A son début, l’opothérapie consistait en la consommation de glandes fraîches hachées et réduites en poudre. La stabilité de telles préparations était incertaine, et les patients appréciaient difficilement leur goût et  leur texture. Mais au début du XXe siècle, des extraits de glandes plus stables et mieux acceptés des utilisateurs ont été élaborés.

Cependant, les extraits modernes de glandes endocrines ne renferment plus d’hormones parce que les procédés d’extraction utilisés éliminent toutes les substances solubles dans l’huile, dont les hormones. Ils contiennent par contre des peptides et des nucléotides qui sont respectivement des facteurs de croissance actifs à petites doses et des porteurs du code génétique.

L’histoire de la progression de l’organothérapie n’est pas linéaire. Après une relative popularité jusqu’à la première moitié du XXe siècle, la pratique est tombée dans l’oubli. Puis  en 1980, des recherches sur le thymus ont permis de redécouvrir son rôle capital dans la régulation du système immunitaire, on a pensé en utiliser des extraits pour agir sur ce système complexe. On croit que les peptides qu’on y retrouve (notamment la thymosine et la thymostimuline) pourraient avoir des effets immunomodulatoires, c’est-à-dire qu’ils pourraient stimuler ou freiner les réactions immunitaires, selon qu’elles sont trop faibles ou trop fortes. Alors l’organothérapie redevient populaire. Cependant, les craintes liées à la propagation possible de la maladie de la vache folle (encéphalopathie spongiforme bovine) par la consommation de produits à base de glandes d’animaux d’élevage ont contribué à refroidir l’intérêt pour ce type de produits au cours des années 1990.
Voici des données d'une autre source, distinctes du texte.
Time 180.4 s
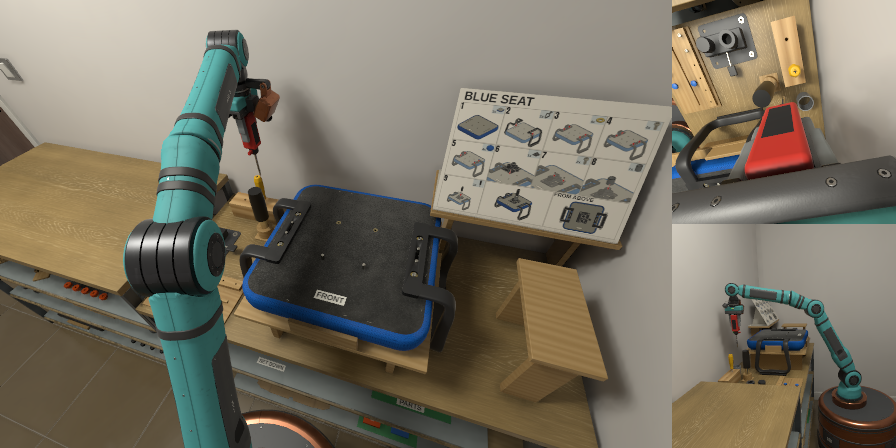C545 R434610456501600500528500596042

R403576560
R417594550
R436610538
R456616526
Ces temps-ci, l’utilisation des extraits glandulaires appartient au domaine de la naturopathie et également dans des préparations homéopathiques à base d’extraits glandulaires. En revanche, on ne saurait dire s’il existe des essais cliniques dont les résultats permettraient de confirmer ou d’infirmer l’efficacité de telles préparations.